Some liberal activists hold out tenuous hope Roberts takes a more active role as a "swing" vote-- now occupied almost exclusively by Kennedy-- but there is little immediate evidence he will drift left with abandon. Roberts wrote the dissent last year when the court struck down state laws banning same-sex marriage. He said the 5-4 majority's conclusion-- authored by Kennedy-- of a nationwide right guaranteed by equal protection and due process, was misguided.

In language many social conservatives applauded, Roberts said the opinion was about political will, not legal judgment.

“The court invalidates the marriage laws of more than half the states and orders the transformation of a social institution that has formed the basis of human society for millennia," he said.  "Just who do we think we are?"
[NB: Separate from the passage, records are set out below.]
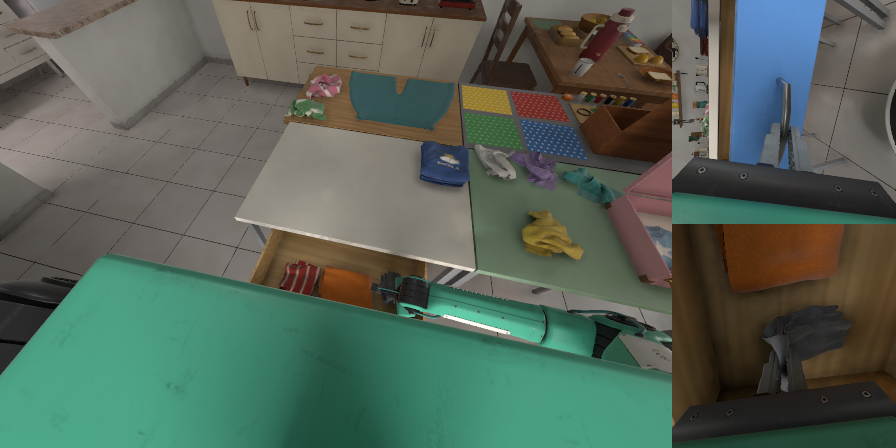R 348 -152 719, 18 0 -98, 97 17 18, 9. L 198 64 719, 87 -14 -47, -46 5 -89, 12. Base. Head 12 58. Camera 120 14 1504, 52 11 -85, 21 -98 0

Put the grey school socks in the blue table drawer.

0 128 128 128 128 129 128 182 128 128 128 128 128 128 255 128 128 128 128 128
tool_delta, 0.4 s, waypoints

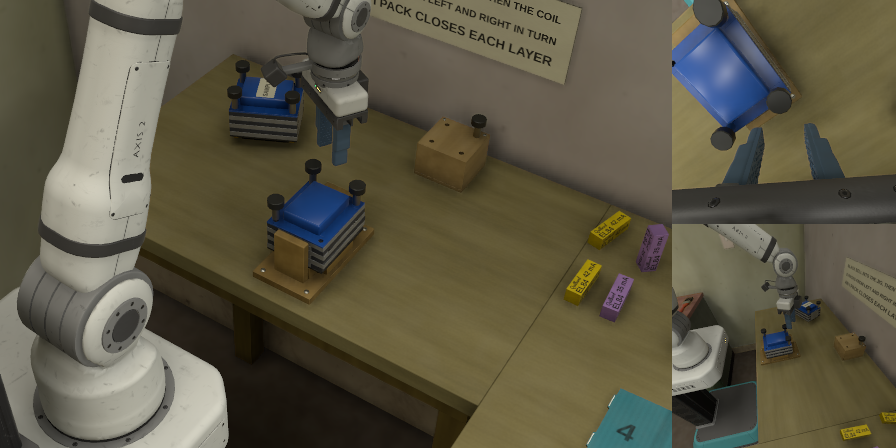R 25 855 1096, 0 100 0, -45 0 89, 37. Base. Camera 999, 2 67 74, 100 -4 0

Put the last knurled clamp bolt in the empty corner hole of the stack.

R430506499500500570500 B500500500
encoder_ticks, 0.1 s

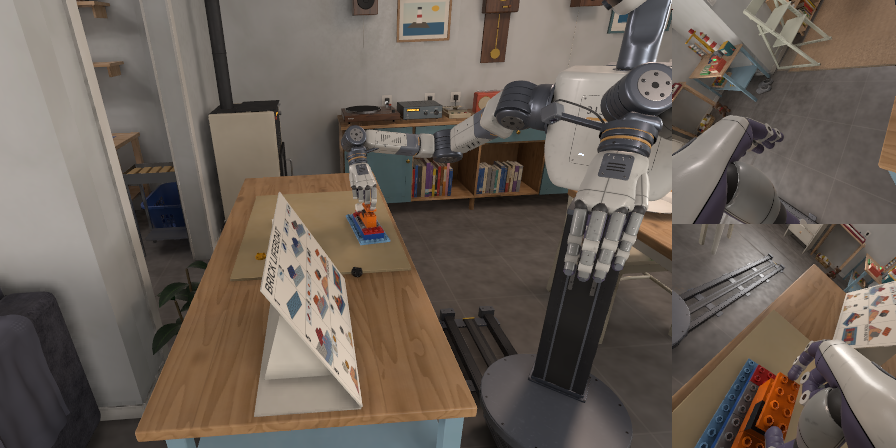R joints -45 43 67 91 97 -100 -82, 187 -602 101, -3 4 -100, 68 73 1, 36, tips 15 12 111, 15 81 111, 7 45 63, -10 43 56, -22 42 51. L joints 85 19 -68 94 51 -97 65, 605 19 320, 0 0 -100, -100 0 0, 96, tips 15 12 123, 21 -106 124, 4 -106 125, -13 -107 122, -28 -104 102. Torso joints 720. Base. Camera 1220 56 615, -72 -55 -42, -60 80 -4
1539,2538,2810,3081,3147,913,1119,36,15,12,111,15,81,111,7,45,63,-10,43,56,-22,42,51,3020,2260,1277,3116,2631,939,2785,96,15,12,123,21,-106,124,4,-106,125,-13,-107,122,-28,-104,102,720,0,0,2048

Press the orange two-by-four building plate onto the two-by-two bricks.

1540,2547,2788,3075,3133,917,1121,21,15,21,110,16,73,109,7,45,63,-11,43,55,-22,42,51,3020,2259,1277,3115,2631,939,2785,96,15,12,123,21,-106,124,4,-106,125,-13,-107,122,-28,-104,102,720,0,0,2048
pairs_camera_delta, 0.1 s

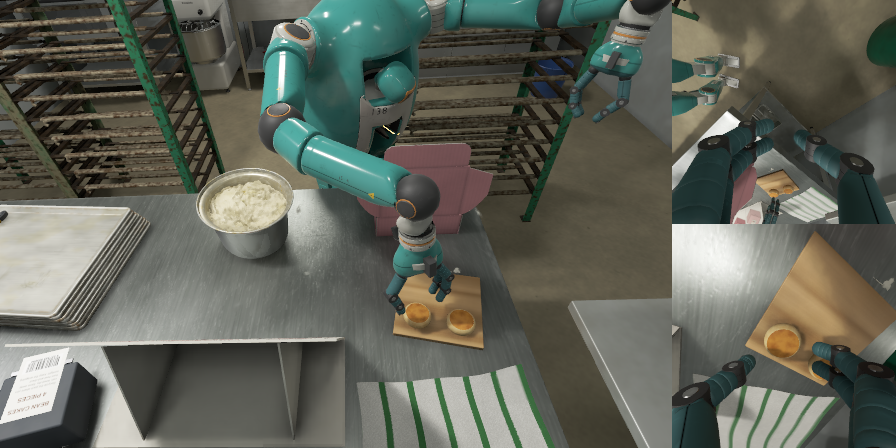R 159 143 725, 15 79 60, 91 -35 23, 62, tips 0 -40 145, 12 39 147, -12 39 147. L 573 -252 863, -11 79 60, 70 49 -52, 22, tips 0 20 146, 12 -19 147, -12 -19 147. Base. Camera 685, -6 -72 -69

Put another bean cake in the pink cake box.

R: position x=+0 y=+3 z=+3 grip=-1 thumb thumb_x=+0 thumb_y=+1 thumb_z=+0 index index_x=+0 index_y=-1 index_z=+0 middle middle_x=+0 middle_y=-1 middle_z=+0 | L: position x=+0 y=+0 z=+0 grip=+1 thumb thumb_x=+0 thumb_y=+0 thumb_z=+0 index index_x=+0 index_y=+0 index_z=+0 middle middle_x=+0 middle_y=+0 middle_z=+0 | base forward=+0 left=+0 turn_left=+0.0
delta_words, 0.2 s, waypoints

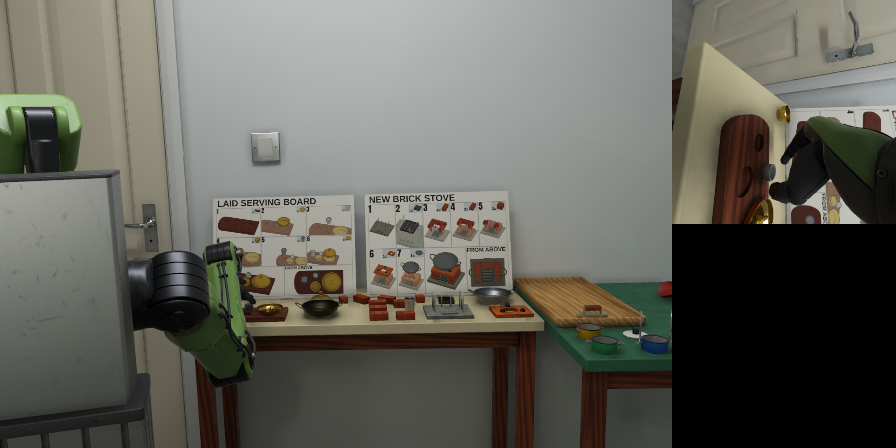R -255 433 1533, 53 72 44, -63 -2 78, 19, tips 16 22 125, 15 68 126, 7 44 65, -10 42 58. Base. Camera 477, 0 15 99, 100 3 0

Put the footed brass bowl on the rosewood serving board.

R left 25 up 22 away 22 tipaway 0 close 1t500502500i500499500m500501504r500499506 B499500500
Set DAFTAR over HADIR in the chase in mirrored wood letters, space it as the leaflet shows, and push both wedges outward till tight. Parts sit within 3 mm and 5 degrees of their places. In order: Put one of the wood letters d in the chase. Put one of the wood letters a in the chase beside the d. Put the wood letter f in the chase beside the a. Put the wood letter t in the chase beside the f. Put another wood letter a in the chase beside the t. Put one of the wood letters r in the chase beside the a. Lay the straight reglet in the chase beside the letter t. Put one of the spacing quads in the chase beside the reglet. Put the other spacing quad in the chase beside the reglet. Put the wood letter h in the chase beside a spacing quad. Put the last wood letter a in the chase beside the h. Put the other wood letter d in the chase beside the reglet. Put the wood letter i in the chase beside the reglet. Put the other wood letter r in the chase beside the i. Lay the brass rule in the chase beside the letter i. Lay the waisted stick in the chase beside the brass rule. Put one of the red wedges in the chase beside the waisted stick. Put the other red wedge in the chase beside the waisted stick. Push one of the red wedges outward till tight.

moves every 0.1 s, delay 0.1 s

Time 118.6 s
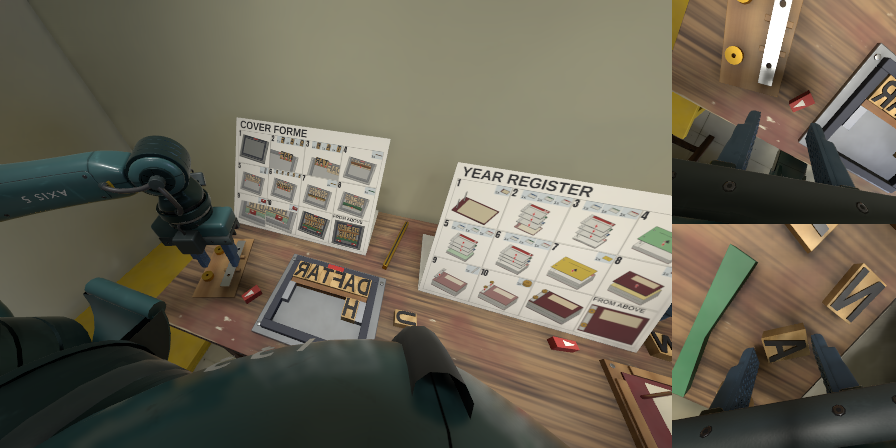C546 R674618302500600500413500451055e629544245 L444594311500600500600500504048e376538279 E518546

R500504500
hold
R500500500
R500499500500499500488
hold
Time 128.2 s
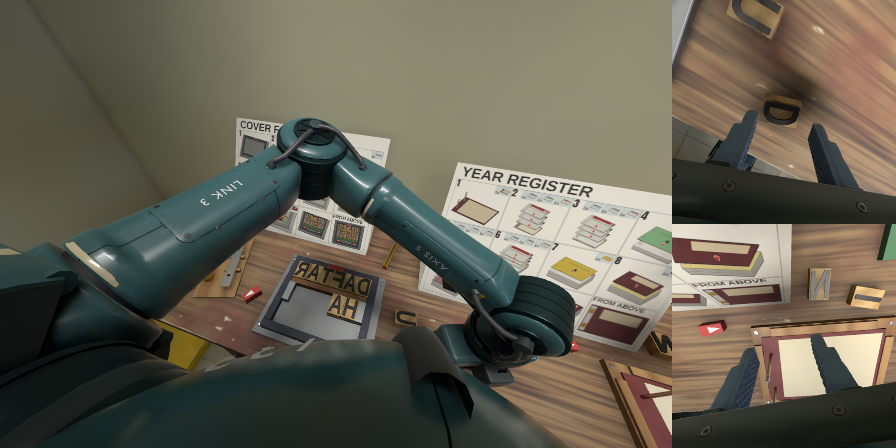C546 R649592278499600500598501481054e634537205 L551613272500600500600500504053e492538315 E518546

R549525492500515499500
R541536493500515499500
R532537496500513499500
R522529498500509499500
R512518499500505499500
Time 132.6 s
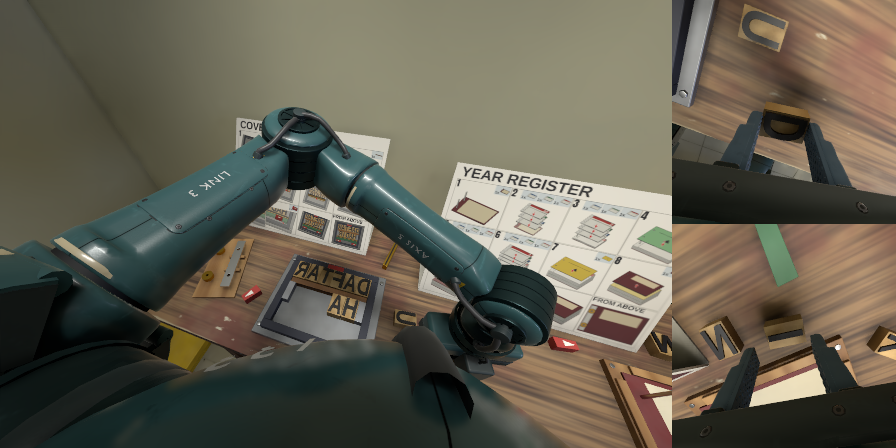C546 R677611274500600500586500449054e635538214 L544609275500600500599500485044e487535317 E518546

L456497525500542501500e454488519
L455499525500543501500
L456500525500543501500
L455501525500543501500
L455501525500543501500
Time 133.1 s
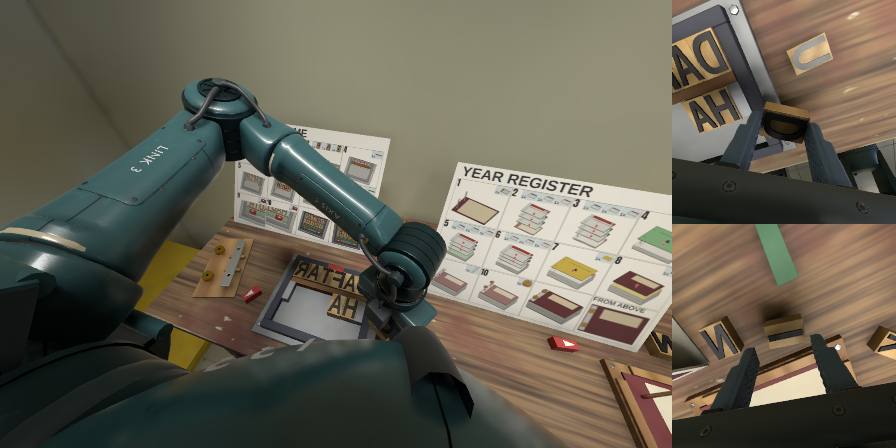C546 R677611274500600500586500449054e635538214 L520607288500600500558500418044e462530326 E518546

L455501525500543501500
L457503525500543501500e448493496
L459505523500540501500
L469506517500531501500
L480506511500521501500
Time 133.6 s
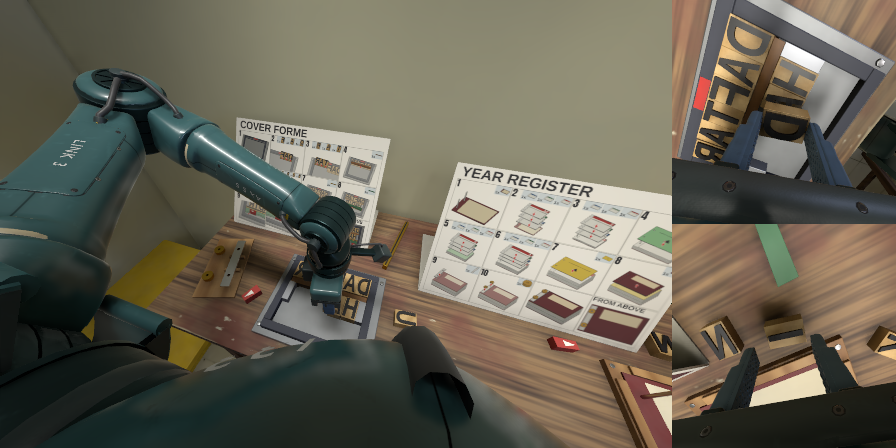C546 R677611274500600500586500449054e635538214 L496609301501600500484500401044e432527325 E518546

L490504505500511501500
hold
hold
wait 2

This past spring he was firmly in the conservative camp in two high-profile cases: on the losing side when Texas' restrictions on abortion clinic access were tossed out as overly burdensome to women seeking the procedure; and prevailing when President Obama's executive action on immigration was blocked from going into effect.

Political Football

Ten days before Scalia's death in February, Roberts was unusually candid making the case courts should have a limited role, resisting the temptation to be the final arbiter of issues great and small.

And he offered a prescient warning of sorts of the effects a partisan fight over filling the pending and future Supreme Court vacancies can have.

"We don't work as Democrats or Republicans, and I think it's a very unfortunate perception that the public might get from the confirmation process," he said. "When you have a sharply political divisive hearing process, it increases the danger that whoever comes out of it will be viewed in those terms," he said.

Then Roberts indirectly addressed suggestions then roiling in the presidential primaries that he and the court were engaging in "judicial activism'-- the ultimate dis.

"If we uphold a particular political decision, that remains the decision of the political branches, and the fact that it may lead to criticism of us is often a mistake," he said. "We do have to be above or apart from the criticism because we, of course, make unpopular decisions-- very unpopular decisions."